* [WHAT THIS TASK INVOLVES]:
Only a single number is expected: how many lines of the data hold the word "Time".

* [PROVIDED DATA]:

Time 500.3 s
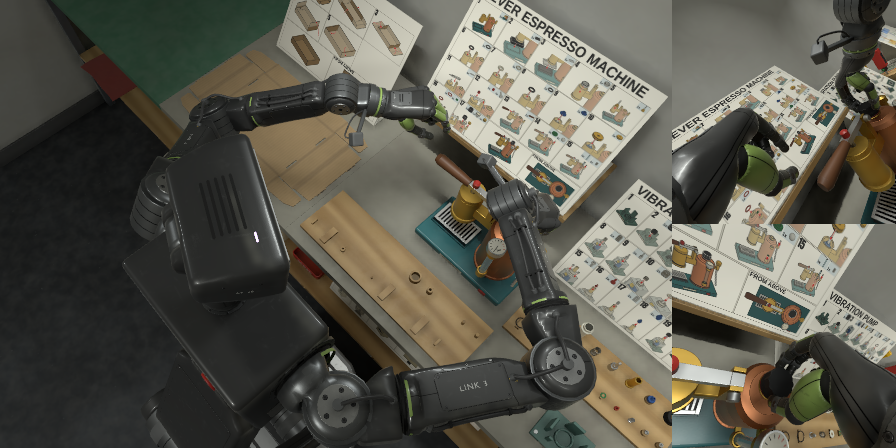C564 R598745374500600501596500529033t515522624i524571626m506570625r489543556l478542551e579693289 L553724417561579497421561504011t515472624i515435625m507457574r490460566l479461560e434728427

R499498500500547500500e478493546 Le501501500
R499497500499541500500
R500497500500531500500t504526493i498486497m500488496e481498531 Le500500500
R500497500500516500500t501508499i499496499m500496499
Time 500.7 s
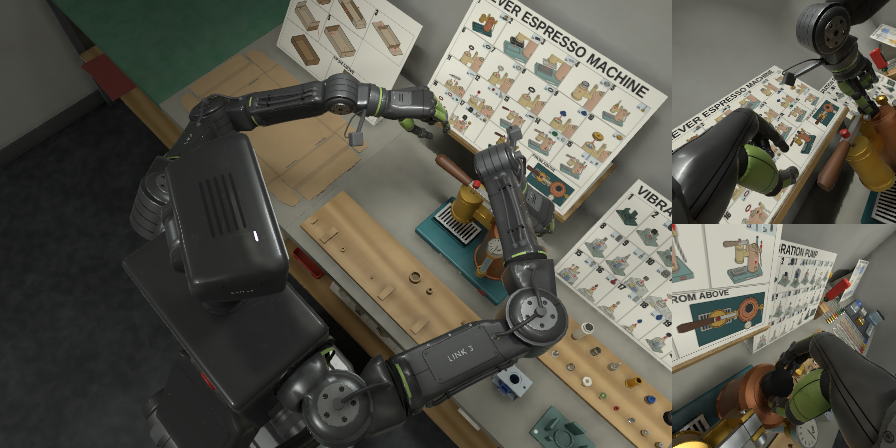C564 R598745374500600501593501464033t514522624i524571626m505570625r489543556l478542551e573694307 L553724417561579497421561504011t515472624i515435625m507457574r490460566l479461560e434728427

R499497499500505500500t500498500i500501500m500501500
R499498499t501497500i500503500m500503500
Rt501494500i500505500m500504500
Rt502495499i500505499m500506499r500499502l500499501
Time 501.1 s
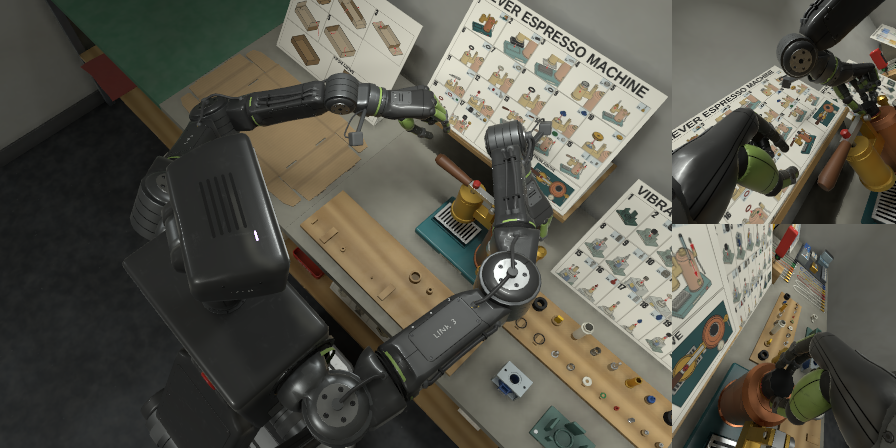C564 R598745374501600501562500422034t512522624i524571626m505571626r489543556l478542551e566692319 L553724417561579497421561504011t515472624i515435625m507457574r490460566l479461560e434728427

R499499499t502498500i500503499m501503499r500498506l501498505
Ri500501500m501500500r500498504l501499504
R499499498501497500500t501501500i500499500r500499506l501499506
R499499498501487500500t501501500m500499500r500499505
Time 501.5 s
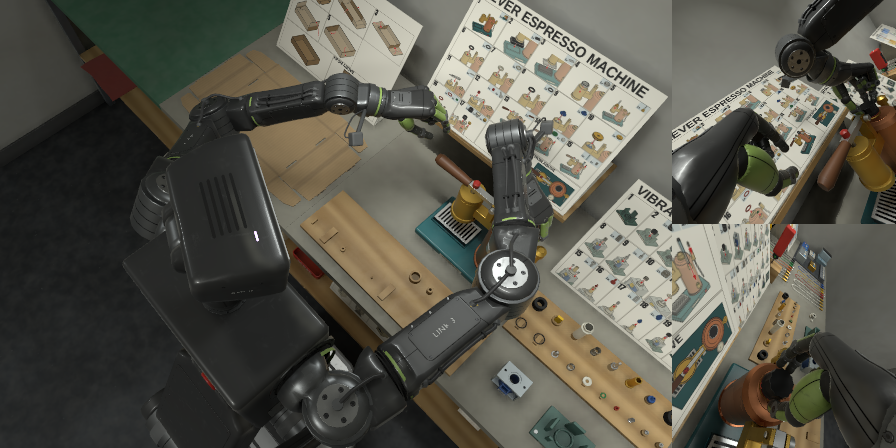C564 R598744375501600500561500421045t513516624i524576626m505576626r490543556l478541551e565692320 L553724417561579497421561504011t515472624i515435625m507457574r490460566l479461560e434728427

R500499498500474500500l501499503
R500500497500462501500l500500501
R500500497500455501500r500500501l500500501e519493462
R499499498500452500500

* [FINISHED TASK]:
4